The Court narrated the legal story that an expert with appropriate foundation may attribute direct liability to a hospital for systems and protocol failures where those opinions do not merely recite medical acts performed by physicians. The trial court had the discretion to find Dr. Patterson’s amended report—setting forth his qualifications and opining that hospitals treating acute cardiovascular patients must have systems-based policies and that failures in those systems caused inadequate evaluation, discharge, and ultimately death—sufficiently explained how the Hospital’s alleged failures could have led to the outcome. The Court rejected the court of appeals’ approach of demanding at the report stage a granular explanation of how hospital policies could have compelled or overridden physician decisions, distinguishing Zamarripa’s deficiency where the report failed to show any hospital authority or mechanism to affect the physician’s transfer decision. Here, the amended report supplied a fair summary tying institutional responsibilities and procedural lapses to the harm.

Holding

The Texas Supreme Court held that the trial court did not abuse its discretion in concluding that the amended expert report was adequate to support the claim against the Hospital. The Court reversed the court of appeals’ dismissal and remanded for further proceedings. In doing so, the Court clarified that (1) an expert report must set forth a fair summary of the expert’s opinions and qualifications; (2) institutional liability theories premised on systems-based policies are cognizable where the report explains how those systems relate to the claimed deviation from care and causation; and (3) a report need not anticipate and rebut every potential argument about physician autonomy at the report stage—Zamarripa remains controlling where the report fails entirely to show a hospital mechanism to affect physician conduct.

Practical Application

For family-law practitioners handling divorces, custody disputes, or estate matters implicating medical malpractice, this decision sharpens two strategic points.
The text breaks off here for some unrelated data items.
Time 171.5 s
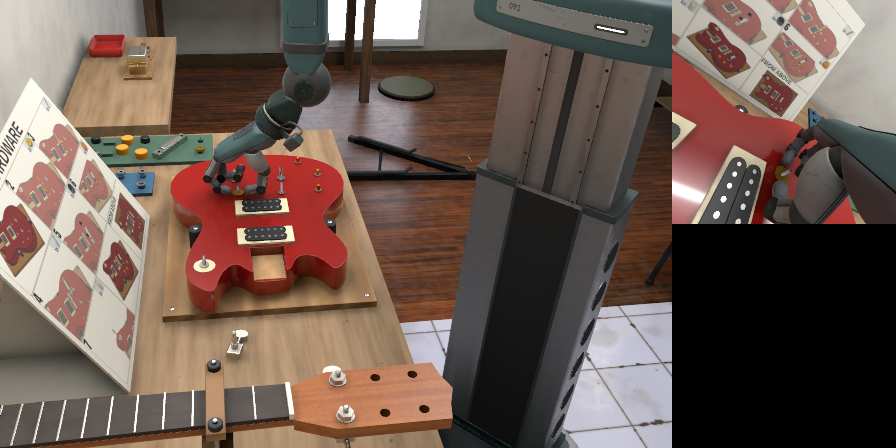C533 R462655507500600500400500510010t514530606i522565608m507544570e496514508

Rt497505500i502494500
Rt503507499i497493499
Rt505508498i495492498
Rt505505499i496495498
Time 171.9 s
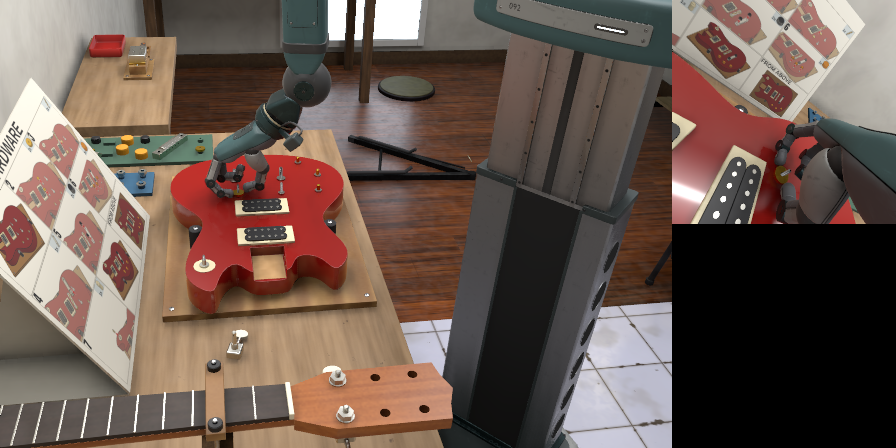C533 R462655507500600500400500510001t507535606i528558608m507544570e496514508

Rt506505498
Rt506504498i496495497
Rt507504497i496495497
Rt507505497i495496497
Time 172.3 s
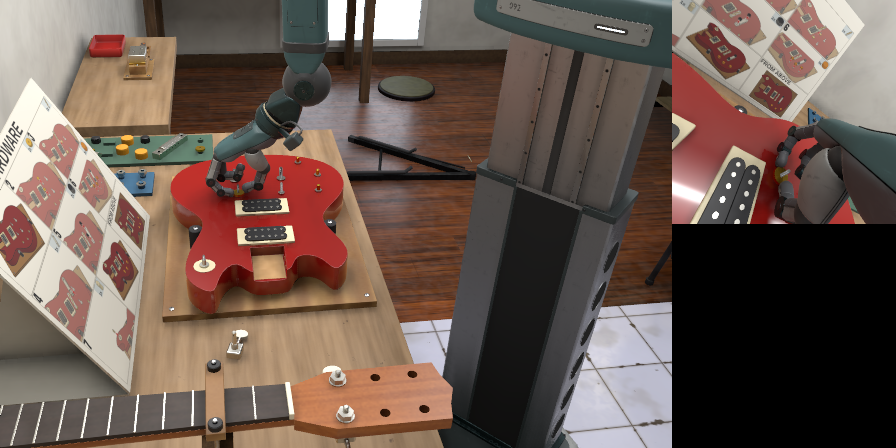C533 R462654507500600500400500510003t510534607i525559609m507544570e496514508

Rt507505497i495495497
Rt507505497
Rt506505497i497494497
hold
First, when community property or estate valuation depends on pending or potential malpractice claims, hospitals’ institutional liability claims are less likely to be dismissed at the report stage if counsel secures an expert who can articulate systems-level breach and a plausible causation link. Second, in custody or fitness disputes where alleged malpractice affects a parent’s capacity or conduct, attorneys should understand that institutional defendants can be reached where an expert ties protocol failures to the adverse outcome—this affects evidence strategies, settlement leverage, and how you advise clients about preserving claims during divorce or administration of an estate. In short: retain experts who can translate institutional failures into legally cognizable theories, ensure reports provide a fair summary of opinions (qualifications, standard, breach, causation), and do not assume hospitals are insulated at the pleading stage simply because physicians were involved.

Checklists

Preserve Tort Claims

Selecting and Preparing Experts

Drafting Reports to Survive a Chapter 74 Challenge

Valuation & Negotiation in Family Cases

Opposing a Chapter 74 Challenge (if you represent claimant)

Citation

Jared Bush, Jr. v. Columbia Medical Center of Arlington Subsidiary, L.P. d/b/a Medical City Arlington and HCA Inc., No. 23-0460 (Tex. May 23, 2025).